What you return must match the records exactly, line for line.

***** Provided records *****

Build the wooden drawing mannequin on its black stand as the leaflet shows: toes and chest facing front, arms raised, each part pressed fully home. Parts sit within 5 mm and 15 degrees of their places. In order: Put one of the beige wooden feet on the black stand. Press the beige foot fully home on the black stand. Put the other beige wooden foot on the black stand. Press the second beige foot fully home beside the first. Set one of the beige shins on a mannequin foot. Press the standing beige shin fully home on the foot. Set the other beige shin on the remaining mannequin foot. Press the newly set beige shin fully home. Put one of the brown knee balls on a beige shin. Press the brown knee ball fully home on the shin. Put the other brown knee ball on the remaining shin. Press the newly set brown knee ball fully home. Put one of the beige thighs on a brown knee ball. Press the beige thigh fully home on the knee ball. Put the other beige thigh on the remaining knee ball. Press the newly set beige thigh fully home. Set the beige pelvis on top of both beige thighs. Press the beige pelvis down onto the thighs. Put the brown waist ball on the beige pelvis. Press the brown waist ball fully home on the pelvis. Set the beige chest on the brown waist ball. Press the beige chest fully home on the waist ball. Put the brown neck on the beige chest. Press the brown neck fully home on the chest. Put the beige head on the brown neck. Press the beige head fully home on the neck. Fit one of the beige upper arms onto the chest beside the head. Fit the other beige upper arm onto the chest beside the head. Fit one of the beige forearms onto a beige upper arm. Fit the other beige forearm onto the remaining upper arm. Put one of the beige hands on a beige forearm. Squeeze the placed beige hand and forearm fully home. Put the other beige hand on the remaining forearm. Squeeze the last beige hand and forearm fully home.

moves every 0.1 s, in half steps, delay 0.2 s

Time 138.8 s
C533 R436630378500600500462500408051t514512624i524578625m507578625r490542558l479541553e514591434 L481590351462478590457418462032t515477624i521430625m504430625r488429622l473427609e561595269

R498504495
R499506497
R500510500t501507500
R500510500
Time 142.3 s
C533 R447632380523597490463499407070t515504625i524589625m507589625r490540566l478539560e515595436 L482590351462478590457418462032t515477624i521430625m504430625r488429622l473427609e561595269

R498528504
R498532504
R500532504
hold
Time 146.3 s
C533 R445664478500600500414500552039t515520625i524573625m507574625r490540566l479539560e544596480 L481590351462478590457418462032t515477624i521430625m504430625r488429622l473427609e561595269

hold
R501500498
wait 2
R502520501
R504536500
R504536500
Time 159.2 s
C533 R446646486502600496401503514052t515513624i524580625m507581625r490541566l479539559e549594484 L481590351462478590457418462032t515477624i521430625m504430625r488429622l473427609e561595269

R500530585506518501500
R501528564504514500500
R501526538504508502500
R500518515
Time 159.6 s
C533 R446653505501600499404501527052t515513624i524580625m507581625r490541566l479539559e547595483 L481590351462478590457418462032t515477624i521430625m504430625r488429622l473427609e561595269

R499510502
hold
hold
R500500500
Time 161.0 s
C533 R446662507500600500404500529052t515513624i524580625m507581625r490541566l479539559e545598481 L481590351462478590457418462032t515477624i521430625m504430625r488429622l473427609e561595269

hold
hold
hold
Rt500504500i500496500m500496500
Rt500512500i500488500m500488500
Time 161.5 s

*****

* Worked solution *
Build the wooden drawing mannequin on its black stand as the leaflet shows: toes and chest facing front, arms raised, each part pressed fully home. Parts sit within 5 mm and 15 degrees of their places. In order: Put one of the beige wooden feet on the black stand. Press the beige foot fully home on the black stand. Put the other beige wooden foot on the black stand. Press the second beige foot fully home beside the first. Set one of the beige shins on a mannequin foot. Press the standing beige shin fully home on the foot. Set the other beige shin on the remaining mannequin foot. Press the newly set beige shin fully home. Put one of the brown knee balls on a beige shin. Press the brown knee ball fully home on the shin. Put the other brown knee ball on the remaining shin. Press the newly set brown knee ball fully home. Put one of the beige thighs on a brown knee ball. Press the beige thigh fully home on the knee ball. Put the other beige thigh on the remaining knee ball. Press the newly set beige thigh fully home. Set the beige pelvis on top of both beige thighs. Press the beige pelvis down onto the thighs. Put the brown waist ball on the beige pelvis. Press the brown waist ball fully home on the pelvis. Set the beige chest on the brown waist ball. Press the beige chest fully home on the waist ball. Put the brown neck on the beige chest. Press the brown neck fully home on the chest. Put the beige head on the brown neck. Press the beige head fully home on the neck. Fit one of the beige upper arms onto the chest beside the head. Fit the other beige upper arm onto the chest beside the head. Fit one of the beige forearms onto a beige upper arm. Fit the other beige forearm onto the remaining upper arm. Put one of the beige hands on a beige forearm. Squeeze the placed beige hand and forearm fully home. Put the other beige hand on the remaining forearm. Squeeze the last beige hand and forearm fully home.

moves every 0.1 s, in half steps, delay 0.2 s

Time 138.8 s
C533 R436630378500600500462500408051t514512624i524578625m507578625r490542558l479541553e514591434 L481590351462478590457418462032t515477624i521430625m504430625r488429622l473427609e561595269

R498504495
R499506497
R500510500t501507500
R500510500
Time 142.3 s
C533 R447632380523597490463499407070t515504625i524589625m507589625r490540566l478539560e515595436 L482590351462478590457418462032t515477624i521430625m504430625r488429622l473427609e561595269

R498528504
R498532504
R500532504
hold
Time 146.3 s
C533 R445664478500600500414500552039t515520625i524573625m507574625r490540566l479539560e544596480 L481590351462478590457418462032t515477624i521430625m504430625r488429622l473427609e561595269

hold
R501500498
wait 2
R502520501
R504536500
R504536500
Time 159.2 s
C533 R446646486502600496401503514052t515513624i524580625m507581625r490541566l479539559e549594484 L481590351462478590457418462032t515477624i521430625m504430625r488429622l473427609e561595269

R500530585506518501500
R501528564504514500500
R501526538504508502500
R500518515
Time 159.6 s
C533 R446653505501600499404501527052t515513624i524580625m507581625r490541566l479539559e547595483 L481590351462478590457418462032t515477624i521430625m504430625r488429622l473427609e561595269

R499510502
hold
hold
R500500500
Time 161.0 s
C533 R446662507500600500404500529052t515513624i524580625m507581625r490541566l479539559e545598481 L481590351462478590457418462032t515477624i521430625m504430625r488429622l473427609e561595269

hold
hold
hold
Rt500504500i500496500m500496500
Rt500512500i500488500m500488500
Time 161.5 s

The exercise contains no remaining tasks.